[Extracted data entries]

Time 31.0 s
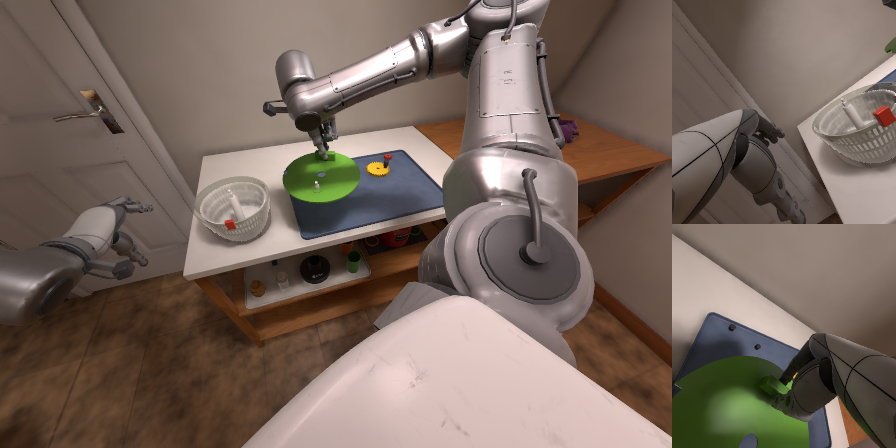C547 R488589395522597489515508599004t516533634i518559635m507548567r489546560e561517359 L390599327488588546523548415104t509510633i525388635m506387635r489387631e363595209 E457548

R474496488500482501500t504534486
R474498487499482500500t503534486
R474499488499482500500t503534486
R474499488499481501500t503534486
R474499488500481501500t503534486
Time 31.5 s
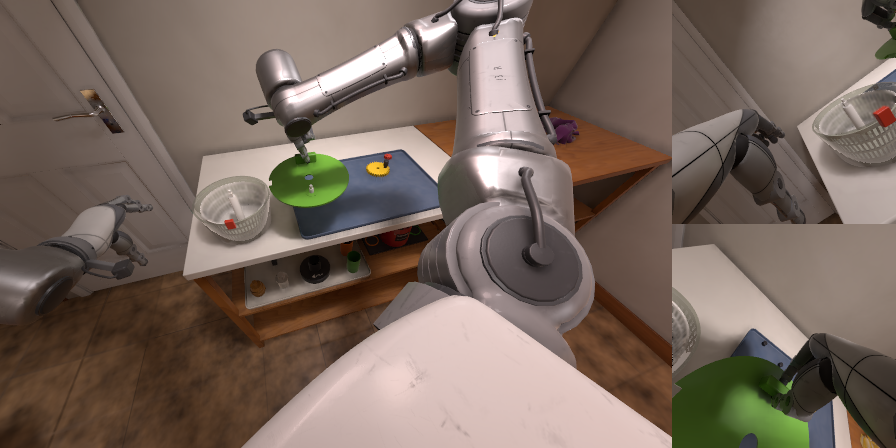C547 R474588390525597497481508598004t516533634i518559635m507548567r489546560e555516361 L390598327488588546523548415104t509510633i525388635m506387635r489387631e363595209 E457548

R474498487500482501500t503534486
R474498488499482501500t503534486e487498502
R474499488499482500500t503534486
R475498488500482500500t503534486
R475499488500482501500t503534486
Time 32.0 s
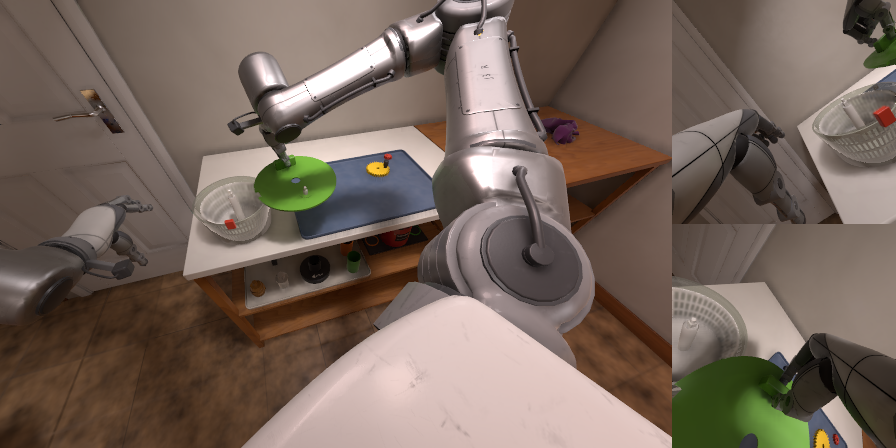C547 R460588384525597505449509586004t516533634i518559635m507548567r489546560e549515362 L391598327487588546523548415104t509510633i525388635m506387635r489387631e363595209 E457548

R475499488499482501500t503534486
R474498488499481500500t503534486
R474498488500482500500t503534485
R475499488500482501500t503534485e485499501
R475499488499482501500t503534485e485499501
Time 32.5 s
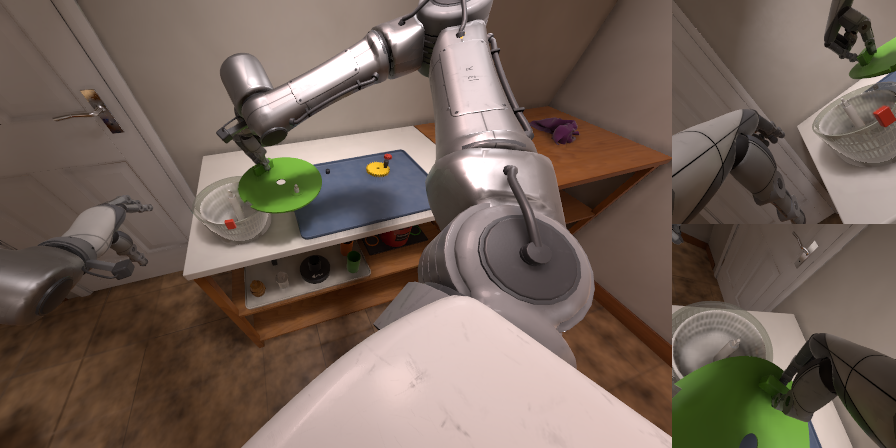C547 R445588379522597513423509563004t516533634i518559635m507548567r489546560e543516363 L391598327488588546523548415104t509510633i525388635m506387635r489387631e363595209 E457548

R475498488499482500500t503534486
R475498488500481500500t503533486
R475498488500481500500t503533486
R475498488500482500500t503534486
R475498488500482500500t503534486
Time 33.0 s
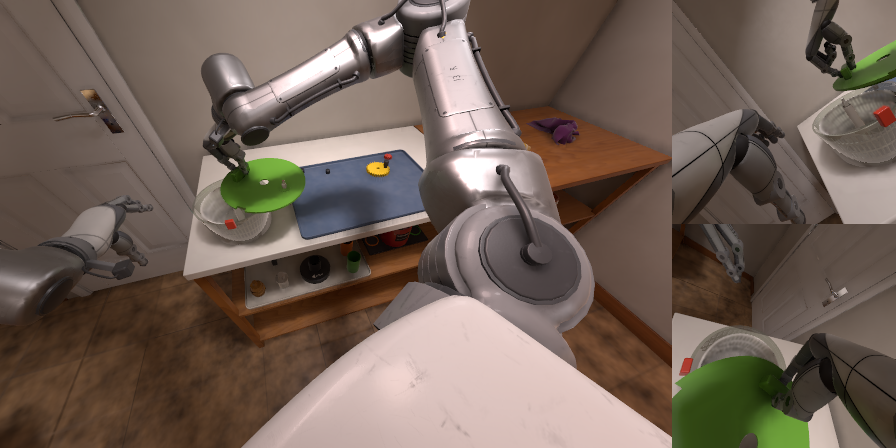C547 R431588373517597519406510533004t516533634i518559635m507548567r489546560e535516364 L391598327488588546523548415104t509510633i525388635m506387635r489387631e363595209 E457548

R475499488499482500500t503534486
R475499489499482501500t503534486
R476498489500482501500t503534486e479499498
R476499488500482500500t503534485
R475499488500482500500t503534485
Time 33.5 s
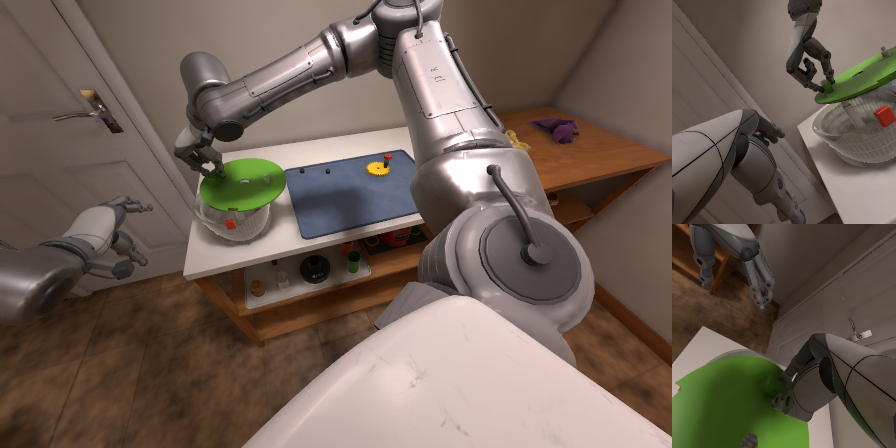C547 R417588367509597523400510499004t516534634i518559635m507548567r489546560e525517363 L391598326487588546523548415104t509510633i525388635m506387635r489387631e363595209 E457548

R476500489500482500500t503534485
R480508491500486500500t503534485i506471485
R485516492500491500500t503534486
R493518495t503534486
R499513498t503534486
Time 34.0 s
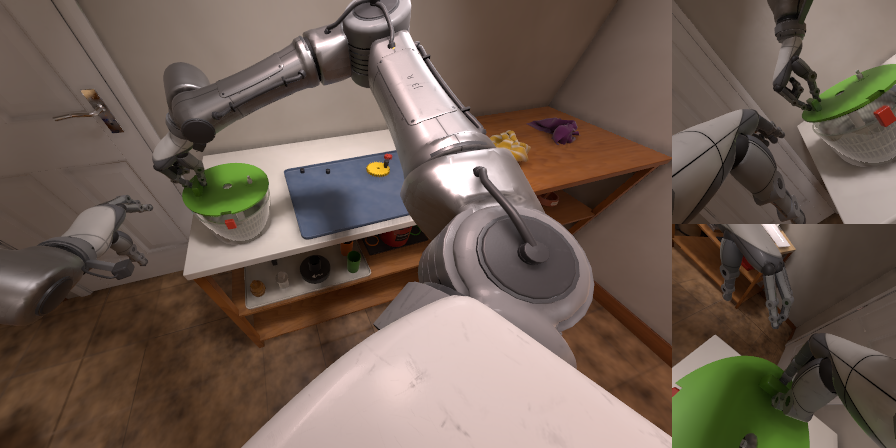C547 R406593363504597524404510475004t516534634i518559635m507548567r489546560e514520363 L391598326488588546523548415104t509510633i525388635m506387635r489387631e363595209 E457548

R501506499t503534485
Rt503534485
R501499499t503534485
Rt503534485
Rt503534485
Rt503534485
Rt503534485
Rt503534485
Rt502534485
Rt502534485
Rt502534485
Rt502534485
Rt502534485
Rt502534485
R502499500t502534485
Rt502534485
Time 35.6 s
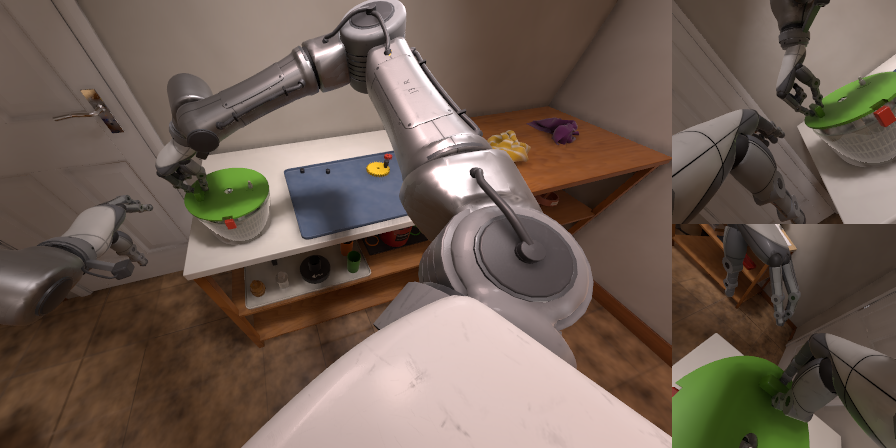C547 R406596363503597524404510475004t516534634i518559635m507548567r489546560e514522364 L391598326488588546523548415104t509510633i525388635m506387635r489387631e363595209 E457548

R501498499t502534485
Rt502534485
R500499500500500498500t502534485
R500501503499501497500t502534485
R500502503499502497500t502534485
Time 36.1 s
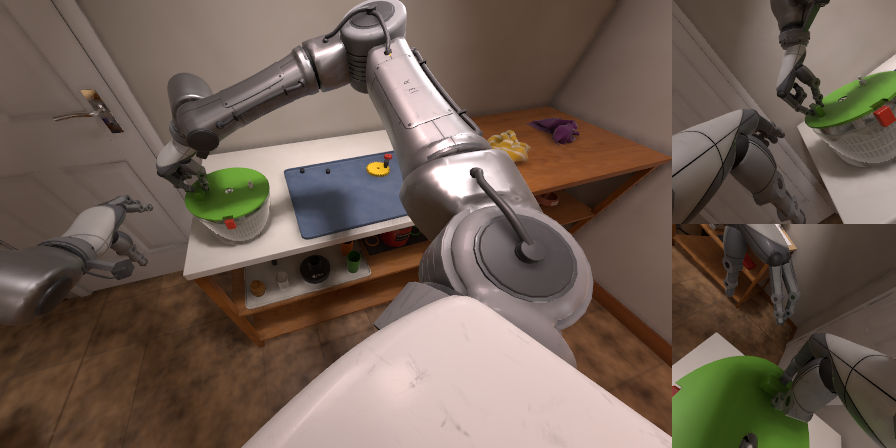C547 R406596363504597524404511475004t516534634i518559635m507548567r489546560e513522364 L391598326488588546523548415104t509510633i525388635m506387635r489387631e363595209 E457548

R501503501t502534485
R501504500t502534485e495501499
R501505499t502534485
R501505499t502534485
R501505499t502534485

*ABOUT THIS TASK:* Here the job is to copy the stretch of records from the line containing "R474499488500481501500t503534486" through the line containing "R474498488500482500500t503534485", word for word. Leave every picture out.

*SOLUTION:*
R474499488500481501500t503534486
Time 31.5 s
C547 R474588390525597497481508598004t516533634i518559635m507548567r489546560e555516361 L390598327488588546523548415104t509510633i525388635m506387635r489387631e363595209 E457548

R474498487500482501500t503534486
R474498488499482501500t503534486e487498502
R474499488499482500500t503534486
R475498488500482500500t503534486
R475499488500482501500t503534486
Time 32.0 s
C547 R460588384525597505449509586004t516533634i518559635m507548567r489546560e549515362 L391598327487588546523548415104t509510633i525388635m506387635r489387631e363595209 E457548

R475499488499482501500t503534486
R474498488499481500500t503534486
R474498488500482500500t503534485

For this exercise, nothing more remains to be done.